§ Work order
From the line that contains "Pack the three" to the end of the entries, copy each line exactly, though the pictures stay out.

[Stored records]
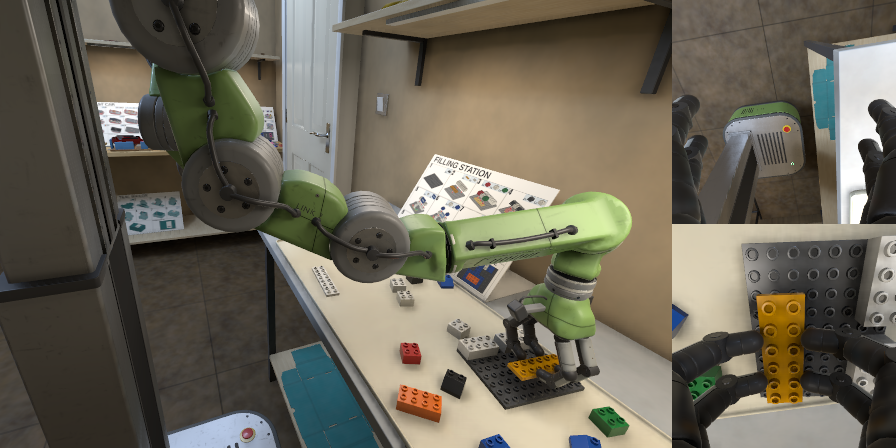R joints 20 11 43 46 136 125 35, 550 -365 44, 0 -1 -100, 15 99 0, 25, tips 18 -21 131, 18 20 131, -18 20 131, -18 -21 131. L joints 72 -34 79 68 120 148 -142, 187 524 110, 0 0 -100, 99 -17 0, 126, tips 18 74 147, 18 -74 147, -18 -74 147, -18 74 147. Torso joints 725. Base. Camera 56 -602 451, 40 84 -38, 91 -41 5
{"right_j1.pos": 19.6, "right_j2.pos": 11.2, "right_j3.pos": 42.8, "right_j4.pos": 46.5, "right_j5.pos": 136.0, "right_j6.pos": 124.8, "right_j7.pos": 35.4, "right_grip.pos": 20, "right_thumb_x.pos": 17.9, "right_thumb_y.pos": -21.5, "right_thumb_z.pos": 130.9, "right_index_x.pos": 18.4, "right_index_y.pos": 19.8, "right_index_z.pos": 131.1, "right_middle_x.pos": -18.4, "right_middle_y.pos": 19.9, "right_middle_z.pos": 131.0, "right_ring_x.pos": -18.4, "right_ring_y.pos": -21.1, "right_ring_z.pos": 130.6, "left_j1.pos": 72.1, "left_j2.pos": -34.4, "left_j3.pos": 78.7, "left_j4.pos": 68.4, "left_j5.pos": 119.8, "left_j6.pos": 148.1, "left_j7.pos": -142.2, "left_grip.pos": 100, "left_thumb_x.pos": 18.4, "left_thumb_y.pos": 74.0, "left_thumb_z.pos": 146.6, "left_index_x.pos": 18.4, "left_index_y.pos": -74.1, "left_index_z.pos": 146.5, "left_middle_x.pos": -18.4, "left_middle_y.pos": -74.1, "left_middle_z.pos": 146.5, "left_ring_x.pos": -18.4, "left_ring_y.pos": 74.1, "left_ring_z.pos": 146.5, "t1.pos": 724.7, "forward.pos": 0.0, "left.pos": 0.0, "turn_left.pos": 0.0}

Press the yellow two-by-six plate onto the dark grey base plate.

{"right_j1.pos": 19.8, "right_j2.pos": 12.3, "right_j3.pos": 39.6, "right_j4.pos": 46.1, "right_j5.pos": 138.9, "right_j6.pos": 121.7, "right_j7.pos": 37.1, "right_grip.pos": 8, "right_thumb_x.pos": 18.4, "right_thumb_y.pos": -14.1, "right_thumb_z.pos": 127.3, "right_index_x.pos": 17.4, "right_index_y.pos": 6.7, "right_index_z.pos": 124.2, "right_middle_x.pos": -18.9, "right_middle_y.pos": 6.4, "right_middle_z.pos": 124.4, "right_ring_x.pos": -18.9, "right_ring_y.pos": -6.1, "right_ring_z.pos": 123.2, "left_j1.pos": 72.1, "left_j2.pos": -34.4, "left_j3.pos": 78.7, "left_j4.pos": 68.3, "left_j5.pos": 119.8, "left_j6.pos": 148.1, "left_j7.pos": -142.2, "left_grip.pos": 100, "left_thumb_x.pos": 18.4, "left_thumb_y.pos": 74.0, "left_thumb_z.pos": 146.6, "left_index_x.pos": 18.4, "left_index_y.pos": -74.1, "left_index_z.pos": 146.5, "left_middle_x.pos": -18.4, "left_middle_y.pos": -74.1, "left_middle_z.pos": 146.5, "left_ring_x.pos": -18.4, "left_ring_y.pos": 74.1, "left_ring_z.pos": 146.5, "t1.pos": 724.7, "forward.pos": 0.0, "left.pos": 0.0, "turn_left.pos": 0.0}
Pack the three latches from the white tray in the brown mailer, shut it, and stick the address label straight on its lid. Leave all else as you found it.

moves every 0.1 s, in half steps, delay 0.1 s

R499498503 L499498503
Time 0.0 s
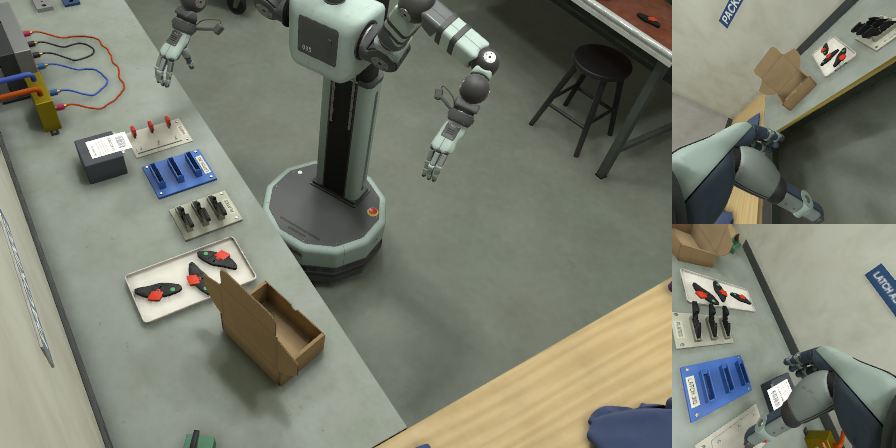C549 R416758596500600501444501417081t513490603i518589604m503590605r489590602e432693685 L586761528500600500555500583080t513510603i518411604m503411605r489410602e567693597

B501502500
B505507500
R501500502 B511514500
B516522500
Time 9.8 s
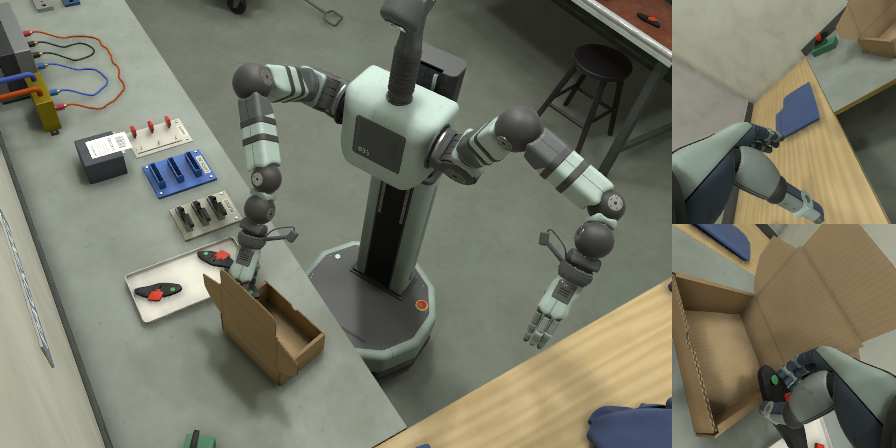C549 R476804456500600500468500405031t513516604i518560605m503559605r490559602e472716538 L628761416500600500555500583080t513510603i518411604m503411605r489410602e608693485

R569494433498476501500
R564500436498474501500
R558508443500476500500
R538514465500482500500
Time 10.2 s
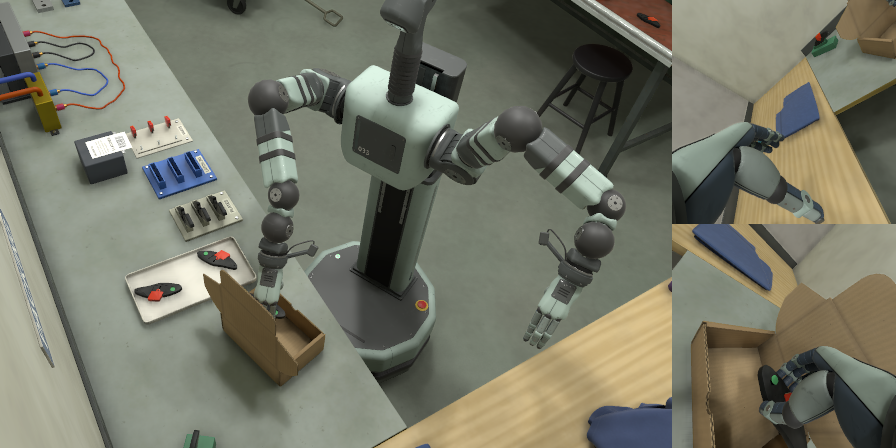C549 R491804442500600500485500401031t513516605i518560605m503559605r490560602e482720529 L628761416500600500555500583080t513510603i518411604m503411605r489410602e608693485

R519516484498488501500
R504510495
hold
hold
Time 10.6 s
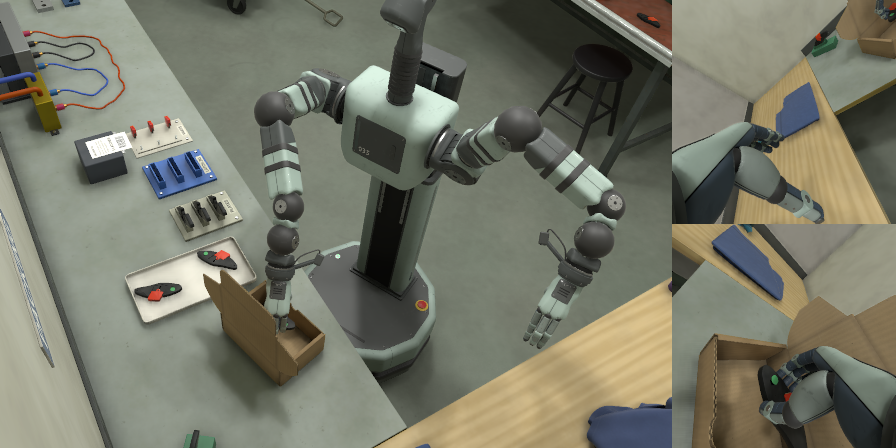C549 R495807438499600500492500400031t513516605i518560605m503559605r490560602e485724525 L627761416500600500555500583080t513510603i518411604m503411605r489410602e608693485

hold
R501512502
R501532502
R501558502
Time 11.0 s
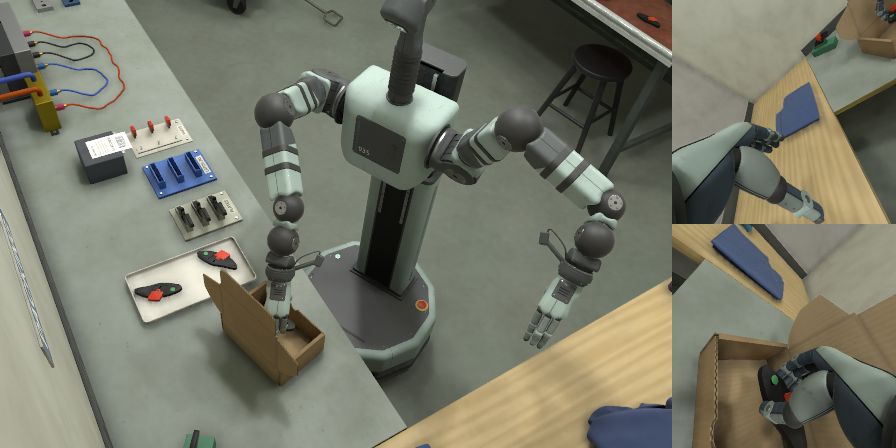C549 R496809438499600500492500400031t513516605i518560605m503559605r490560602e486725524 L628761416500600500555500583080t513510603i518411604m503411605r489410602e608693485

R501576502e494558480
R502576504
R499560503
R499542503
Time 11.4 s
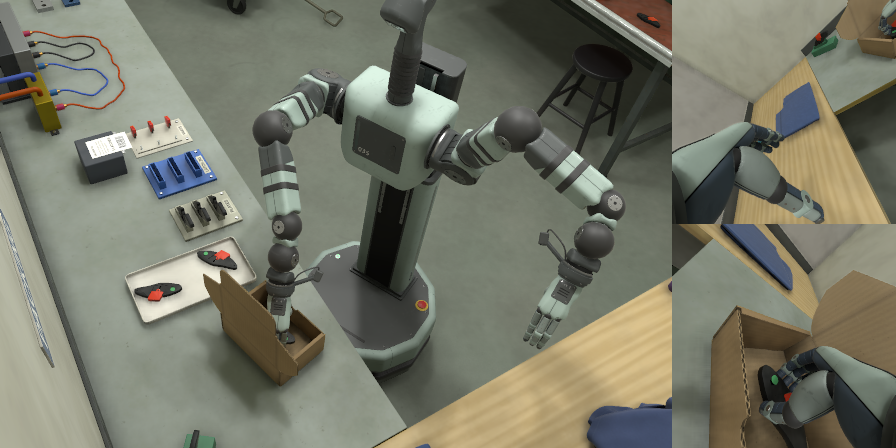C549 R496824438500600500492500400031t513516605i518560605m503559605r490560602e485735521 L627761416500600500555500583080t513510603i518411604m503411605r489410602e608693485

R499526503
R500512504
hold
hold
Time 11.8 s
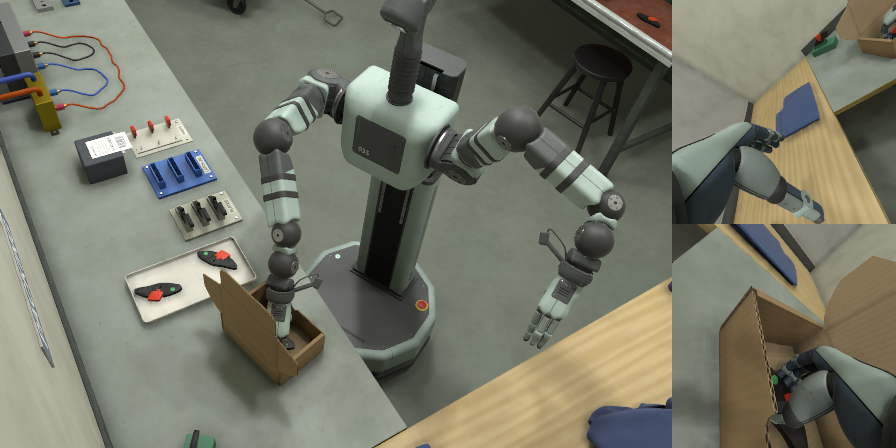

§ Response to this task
Pack the three latches from the white tray in the brown mailer, shut it, and stick the address label straight on its lid. Leave all else as you found it.

moves every 0.1 s, in half steps, delay 0.1 s

R499498503 L499498503
Time 0.0 s
C549 R416758596500600501444501417081t513490603i518589604m503590605r489590602e432693685 L586761528500600500555500583080t513510603i518411604m503411605r489410602e567693597

B501502500
B505507500
R501500502 B511514500
B516522500
Time 9.8 s
C549 R476804456500600500468500405031t513516604i518560605m503559605r490559602e472716538 L628761416500600500555500583080t513510603i518411604m503411605r489410602e608693485

R569494433498476501500
R564500436498474501500
R558508443500476500500
R538514465500482500500
Time 10.2 s
C549 R491804442500600500485500401031t513516605i518560605m503559605r490560602e482720529 L628761416500600500555500583080t513510603i518411604m503411605r489410602e608693485

R519516484498488501500
R504510495
hold
hold
Time 10.6 s
C549 R495807438499600500492500400031t513516605i518560605m503559605r490560602e485724525 L627761416500600500555500583080t513510603i518411604m503411605r489410602e608693485

hold
R501512502
R501532502
R501558502
Time 11.0 s
C549 R496809438499600500492500400031t513516605i518560605m503559605r490560602e486725524 L628761416500600500555500583080t513510603i518411604m503411605r489410602e608693485

R501576502e494558480
R502576504
R499560503
R499542503
Time 11.4 s
C549 R496824438500600500492500400031t513516605i518560605m503559605r490560602e485735521 L627761416500600500555500583080t513510603i518411604m503411605r489410602e608693485

R499526503
R500512504
hold
hold
Time 11.8 s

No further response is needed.